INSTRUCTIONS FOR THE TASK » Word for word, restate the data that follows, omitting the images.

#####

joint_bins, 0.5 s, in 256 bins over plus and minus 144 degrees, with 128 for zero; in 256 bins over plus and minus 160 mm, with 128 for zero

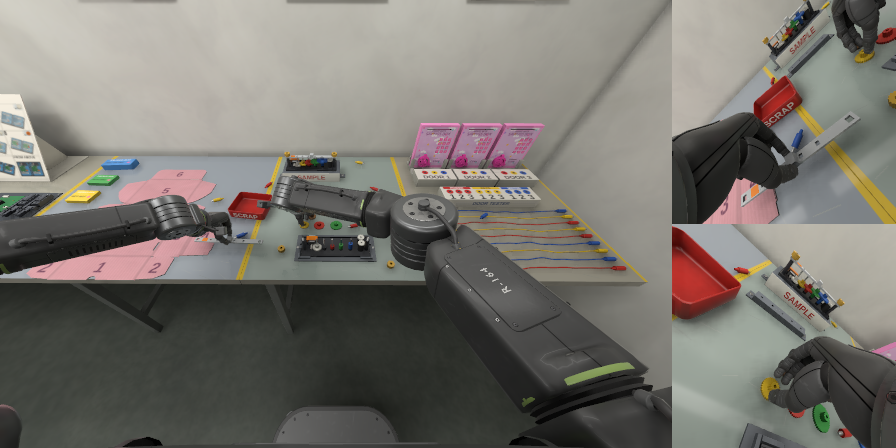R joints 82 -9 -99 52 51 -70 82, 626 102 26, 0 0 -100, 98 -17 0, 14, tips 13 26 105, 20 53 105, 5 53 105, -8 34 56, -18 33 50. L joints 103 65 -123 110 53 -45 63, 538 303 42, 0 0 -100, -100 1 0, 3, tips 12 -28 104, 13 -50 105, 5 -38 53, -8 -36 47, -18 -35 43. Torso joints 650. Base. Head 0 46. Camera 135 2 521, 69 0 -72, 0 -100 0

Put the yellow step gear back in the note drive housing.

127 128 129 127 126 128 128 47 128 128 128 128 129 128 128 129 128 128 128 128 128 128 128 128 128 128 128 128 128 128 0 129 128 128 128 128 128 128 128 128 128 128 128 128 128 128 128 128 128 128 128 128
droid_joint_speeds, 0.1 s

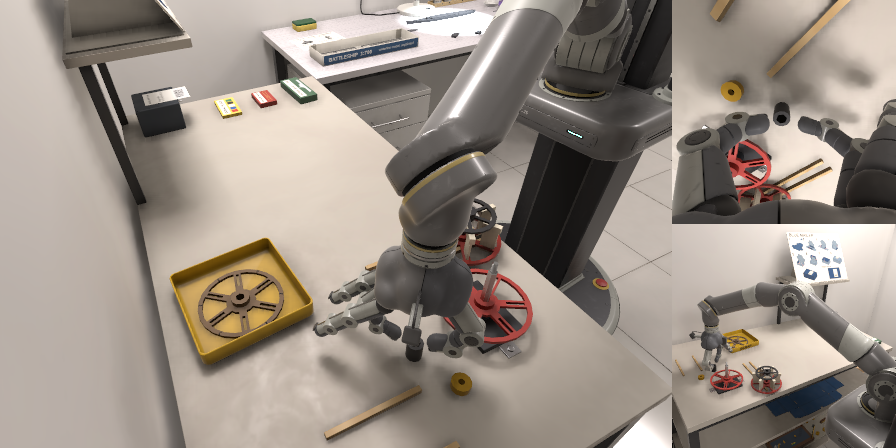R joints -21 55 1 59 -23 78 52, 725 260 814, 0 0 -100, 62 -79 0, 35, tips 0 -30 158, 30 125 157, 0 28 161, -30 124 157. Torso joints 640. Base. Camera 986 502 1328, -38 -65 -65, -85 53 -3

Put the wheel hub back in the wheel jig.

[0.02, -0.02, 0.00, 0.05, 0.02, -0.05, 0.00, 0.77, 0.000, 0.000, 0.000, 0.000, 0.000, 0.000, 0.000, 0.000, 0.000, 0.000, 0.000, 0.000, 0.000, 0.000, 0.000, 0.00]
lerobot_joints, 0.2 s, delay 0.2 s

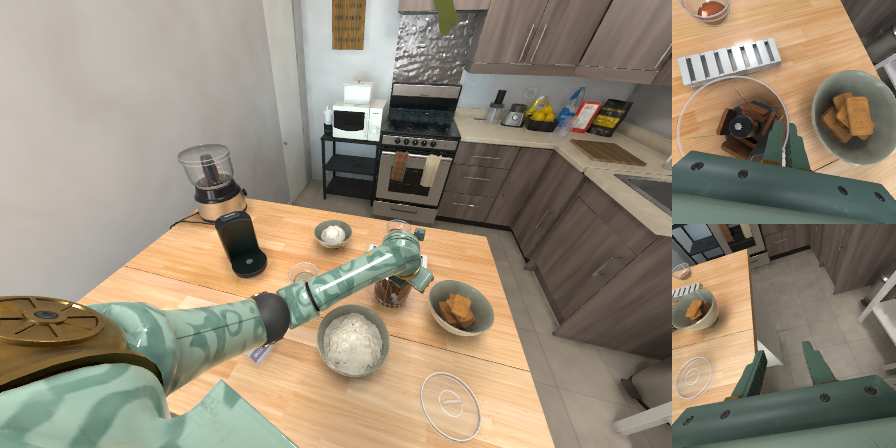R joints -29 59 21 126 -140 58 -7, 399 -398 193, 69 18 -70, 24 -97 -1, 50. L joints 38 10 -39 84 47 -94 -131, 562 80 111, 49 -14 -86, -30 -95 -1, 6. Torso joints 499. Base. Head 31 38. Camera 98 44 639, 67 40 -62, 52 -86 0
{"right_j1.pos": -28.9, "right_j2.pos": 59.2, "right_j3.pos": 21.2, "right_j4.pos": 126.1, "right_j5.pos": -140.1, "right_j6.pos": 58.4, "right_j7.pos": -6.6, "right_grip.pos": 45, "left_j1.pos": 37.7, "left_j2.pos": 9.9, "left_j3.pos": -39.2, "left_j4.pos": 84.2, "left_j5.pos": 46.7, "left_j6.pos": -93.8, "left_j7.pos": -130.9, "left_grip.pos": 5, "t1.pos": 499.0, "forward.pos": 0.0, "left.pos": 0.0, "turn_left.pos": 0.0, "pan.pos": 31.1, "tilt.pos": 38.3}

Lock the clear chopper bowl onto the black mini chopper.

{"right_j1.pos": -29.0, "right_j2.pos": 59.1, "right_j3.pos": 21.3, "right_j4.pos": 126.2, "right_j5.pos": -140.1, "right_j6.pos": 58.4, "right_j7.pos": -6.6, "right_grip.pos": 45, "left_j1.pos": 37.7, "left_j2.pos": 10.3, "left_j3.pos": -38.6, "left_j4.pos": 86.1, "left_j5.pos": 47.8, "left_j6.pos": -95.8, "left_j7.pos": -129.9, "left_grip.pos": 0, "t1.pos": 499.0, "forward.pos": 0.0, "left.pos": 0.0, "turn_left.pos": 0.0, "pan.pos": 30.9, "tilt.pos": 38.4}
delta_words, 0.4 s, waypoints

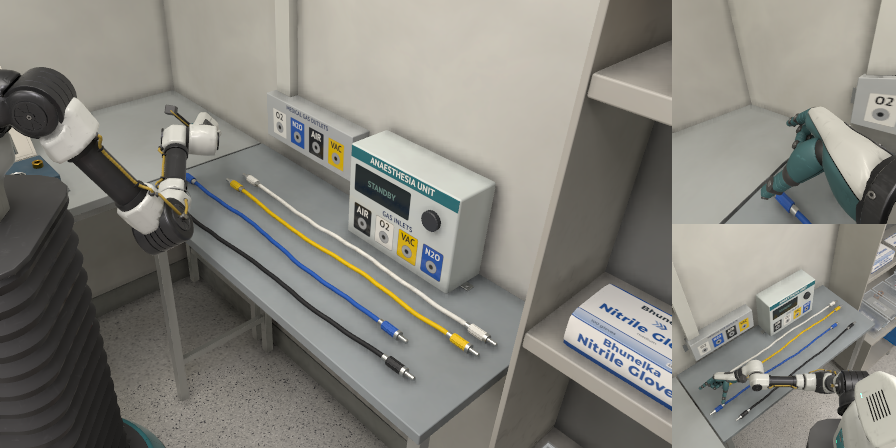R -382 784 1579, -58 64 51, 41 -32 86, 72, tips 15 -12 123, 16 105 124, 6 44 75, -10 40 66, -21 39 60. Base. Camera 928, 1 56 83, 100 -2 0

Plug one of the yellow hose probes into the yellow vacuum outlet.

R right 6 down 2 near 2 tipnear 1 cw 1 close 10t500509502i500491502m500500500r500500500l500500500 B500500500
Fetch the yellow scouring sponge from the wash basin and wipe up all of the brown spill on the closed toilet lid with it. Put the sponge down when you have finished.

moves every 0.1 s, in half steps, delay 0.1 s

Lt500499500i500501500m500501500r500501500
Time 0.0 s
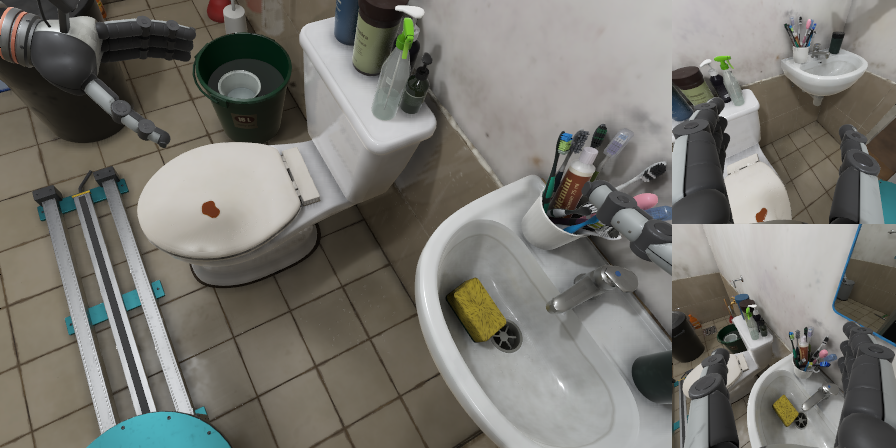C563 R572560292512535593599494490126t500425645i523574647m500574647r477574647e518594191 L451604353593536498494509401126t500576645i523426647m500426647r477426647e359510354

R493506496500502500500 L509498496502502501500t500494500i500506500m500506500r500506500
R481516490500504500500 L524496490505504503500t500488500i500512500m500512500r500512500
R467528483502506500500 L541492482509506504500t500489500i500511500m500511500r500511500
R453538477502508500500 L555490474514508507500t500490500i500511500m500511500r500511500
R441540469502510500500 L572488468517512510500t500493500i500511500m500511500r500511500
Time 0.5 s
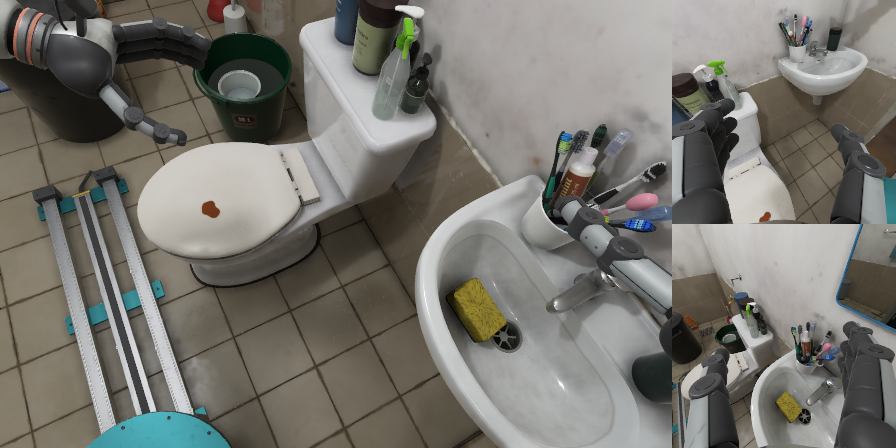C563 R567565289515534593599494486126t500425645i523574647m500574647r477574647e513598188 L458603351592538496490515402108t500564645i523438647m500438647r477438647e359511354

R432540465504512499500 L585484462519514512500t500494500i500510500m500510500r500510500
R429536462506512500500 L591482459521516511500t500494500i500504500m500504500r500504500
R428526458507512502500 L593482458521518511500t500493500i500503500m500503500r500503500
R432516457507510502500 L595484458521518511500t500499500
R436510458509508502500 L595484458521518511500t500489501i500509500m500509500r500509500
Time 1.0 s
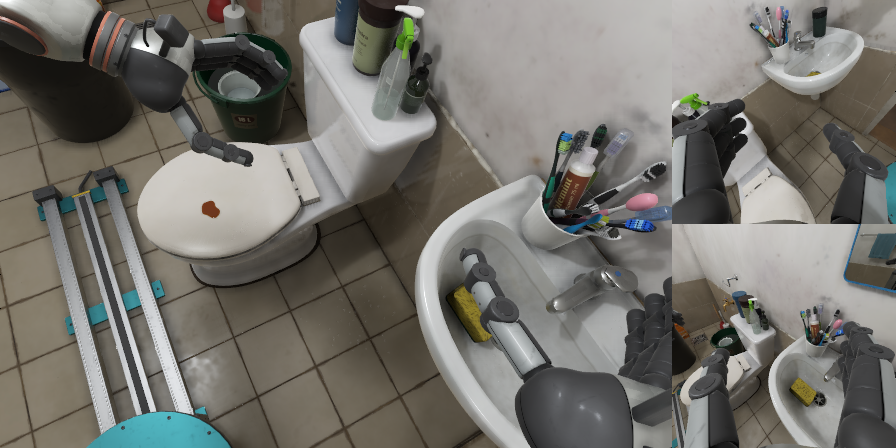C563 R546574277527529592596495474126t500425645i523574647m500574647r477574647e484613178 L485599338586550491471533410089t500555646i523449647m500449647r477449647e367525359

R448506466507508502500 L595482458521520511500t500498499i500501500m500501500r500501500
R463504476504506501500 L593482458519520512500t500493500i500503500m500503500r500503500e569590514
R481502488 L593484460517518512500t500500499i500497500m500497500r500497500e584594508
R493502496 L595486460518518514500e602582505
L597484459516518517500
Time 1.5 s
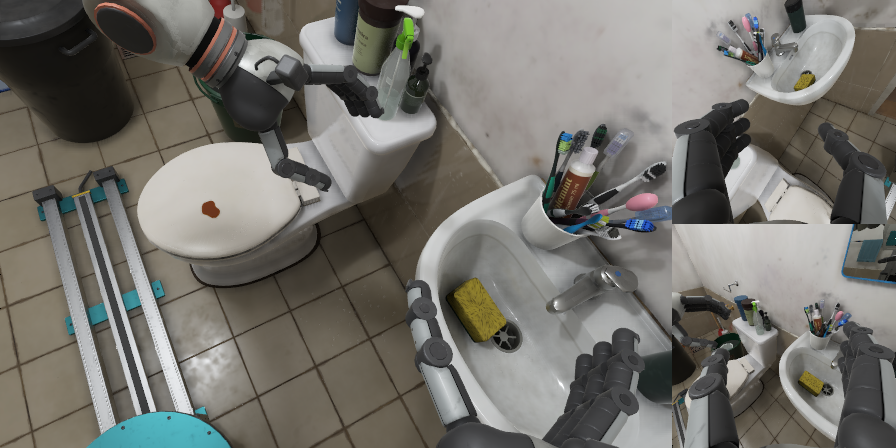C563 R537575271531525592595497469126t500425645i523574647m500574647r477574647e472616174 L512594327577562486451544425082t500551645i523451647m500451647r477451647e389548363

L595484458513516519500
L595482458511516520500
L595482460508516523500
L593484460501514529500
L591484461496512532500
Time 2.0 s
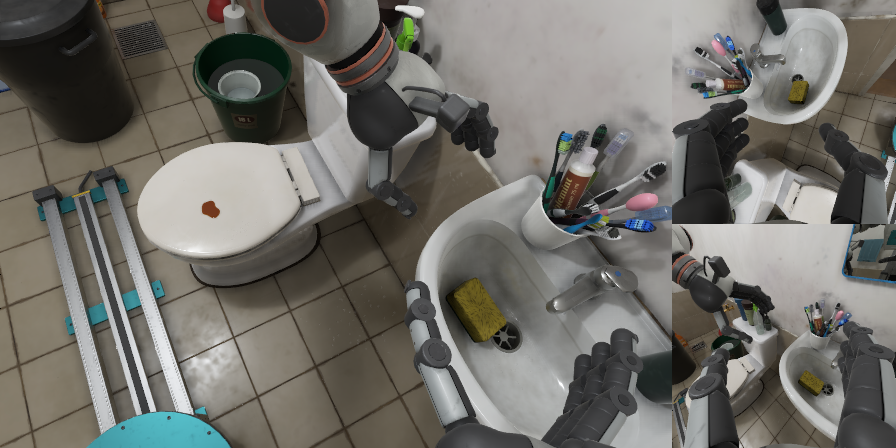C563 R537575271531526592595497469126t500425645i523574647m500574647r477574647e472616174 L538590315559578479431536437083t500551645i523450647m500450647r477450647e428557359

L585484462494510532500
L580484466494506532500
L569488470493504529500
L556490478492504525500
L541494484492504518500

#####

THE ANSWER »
joint_bins, 0.5 s, in 256 bins over plus and minus 144 degrees, with 128 for zero; in 256 bins over plus and minus 160 mm, with 128 for zero

R joints 82 -9 -99 52 51 -70 82, 626 102 26, 0 0 -100, 98 -17 0, 14, tips 13 26 105, 20 53 105, 5 53 105, -8 34 56, -18 33 50. L joints 103 65 -123 110 53 -45 63, 538 303 42, 0 0 -100, -100 1 0, 3, tips 12 -28 104, 13 -50 105, 5 -38 53, -8 -36 47, -18 -35 43. Torso joints 650. Base. Head 0 46. Camera 135 2 521, 69 0 -72, 0 -100 0

Put the yellow step gear back in the note drive housing.

127 128 129 127 126 128 128 47 128 128 128 128 129 128 128 129 128 128 128 128 128 128 128 128 128 128 128 128 128 128 0 129 128 128 128 128 128 128 128 128 128 128 128 128 128 128 128 128 128 128 128 128
droid_joint_speeds, 0.1 s

R joints -21 55 1 59 -23 78 52, 725 260 814, 0 0 -100, 62 -79 0, 35, tips 0 -30 158, 30 125 157, 0 28 161, -30 124 157. Torso joints 640. Base. Camera 986 502 1328, -38 -65 -65, -85 53 -3

Put the wheel hub back in the wheel jig.

[0.02, -0.02, 0.00, 0.05, 0.02, -0.05, 0.00, 0.77, 0.000, 0.000, 0.000, 0.000, 0.000, 0.000, 0.000, 0.000, 0.000, 0.000, 0.000, 0.000, 0.000, 0.000, 0.000, 0.00]
lerobot_joints, 0.2 s, delay 0.2 s

R joints -29 59 21 126 -140 58 -7, 399 -398 193, 69 18 -70, 24 -97 -1, 50. L joints 38 10 -39 84 47 -94 -131, 562 80 111, 49 -14 -86, -30 -95 -1, 6. Torso joints 499. Base. Head 31 38. Camera 98 44 639, 67 40 -62, 52 -86 0
{"right_j1.pos": -28.9, "right_j2.pos": 59.2, "right_j3.pos": 21.2, "right_j4.pos": 126.1, "right_j5.pos": -140.1, "right_j6.pos": 58.4, "right_j7.pos": -6.6, "right_grip.pos": 45, "left_j1.pos": 37.7, "left_j2.pos": 9.9, "left_j3.pos": -39.2, "left_j4.pos": 84.2, "left_j5.pos": 46.7, "left_j6.pos": -93.8, "left_j7.pos": -130.9, "left_grip.pos": 5, "t1.pos": 499.0, "forward.pos": 0.0, "left.pos": 0.0, "turn_left.pos": 0.0, "pan.pos": 31.1, "tilt.pos": 38.3}

Lock the clear chopper bowl onto the black mini chopper.

{"right_j1.pos": -29.0, "right_j2.pos": 59.1, "right_j3.pos": 21.3, "right_j4.pos": 126.2, "right_j5.pos": -140.1, "right_j6.pos": 58.4, "right_j7.pos": -6.6, "right_grip.pos": 45, "left_j1.pos": 37.7, "left_j2.pos": 10.3, "left_j3.pos": -38.6, "left_j4.pos": 86.1, "left_j5.pos": 47.8, "left_j6.pos": -95.8, "left_j7.pos": -129.9, "left_grip.pos": 0, "t1.pos": 499.0, "forward.pos": 0.0, "left.pos": 0.0, "turn_left.pos": 0.0, "pan.pos": 30.9, "tilt.pos": 38.4}
delta_words, 0.4 s, waypoints

R -382 784 1579, -58 64 51, 41 -32 86, 72, tips 15 -12 123, 16 105 124, 6 44 75, -10 40 66, -21 39 60. Base. Camera 928, 1 56 83, 100 -2 0

Plug one of the yellow hose probes into the yellow vacuum outlet.

R right 6 down 2 near 2 tipnear 1 cw 1 close 10t500509502i500491502m500500500r500500500l500500500 B500500500
Fetch the yellow scouring sponge from the wash basin and wipe up all of the brown spill on the closed toilet lid with it. Put the sponge down when you have finished.

moves every 0.1 s, in half steps, delay 0.1 s

Lt500499500i500501500m500501500r500501500
Time 0.0 s
C563 R572560292512535593599494490126t500425645i523574647m500574647r477574647e518594191 L451604353593536498494509401126t500576645i523426647m500426647r477426647e359510354

R493506496500502500500 L509498496502502501500t500494500i500506500m500506500r500506500
R481516490500504500500 L524496490505504503500t500488500i500512500m500512500r500512500
R467528483502506500500 L541492482509506504500t500489500i500511500m500511500r500511500
R453538477502508500500 L555490474514508507500t500490500i500511500m500511500r500511500
R441540469502510500500 L572488468517512510500t500493500i500511500m500511500r500511500
Time 0.5 s
C563 R567565289515534593599494486126t500425645i523574647m500574647r477574647e513598188 L458603351592538496490515402108t500564645i523438647m500438647r477438647e359511354

R432540465504512499500 L585484462519514512500t500494500i500510500m500510500r500510500
R429536462506512500500 L591482459521516511500t500494500i500504500m500504500r500504500
R428526458507512502500 L593482458521518511500t500493500i500503500m500503500r500503500
R432516457507510502500 L595484458521518511500t500499500
R436510458509508502500 L595484458521518511500t500489501i500509500m500509500r500509500
Time 1.0 s
C563 R546574277527529592596495474126t500425645i523574647m500574647r477574647e484613178 L485599338586550491471533410089t500555646i523449647m500449647r477449647e367525359

R448506466507508502500 L595482458521520511500t500498499i500501500m500501500r500501500
R463504476504506501500 L593482458519520512500t500493500i500503500m500503500r500503500e569590514
R481502488 L593484460517518512500t500500499i500497500m500497500r500497500e584594508
R493502496 L595486460518518514500e602582505
L597484459516518517500
Time 1.5 s
C563 R537575271531525592595497469126t500425645i523574647m500574647r477574647e472616174 L512594327577562486451544425082t500551645i523451647m500451647r477451647e389548363

L595484458513516519500
L595482458511516520500
L595482460508516523500
L593484460501514529500
L591484461496512532500
Time 2.0 s
C563 R537575271531526592595497469126t500425645i523574647m500574647r477574647e472616174 L538590315559578479431536437083t500551645i523450647m500450647r477450647e428557359

L585484462494510532500
L580484466494506532500
L569488470493504529500
L556490478492504525500
L541494484492504518500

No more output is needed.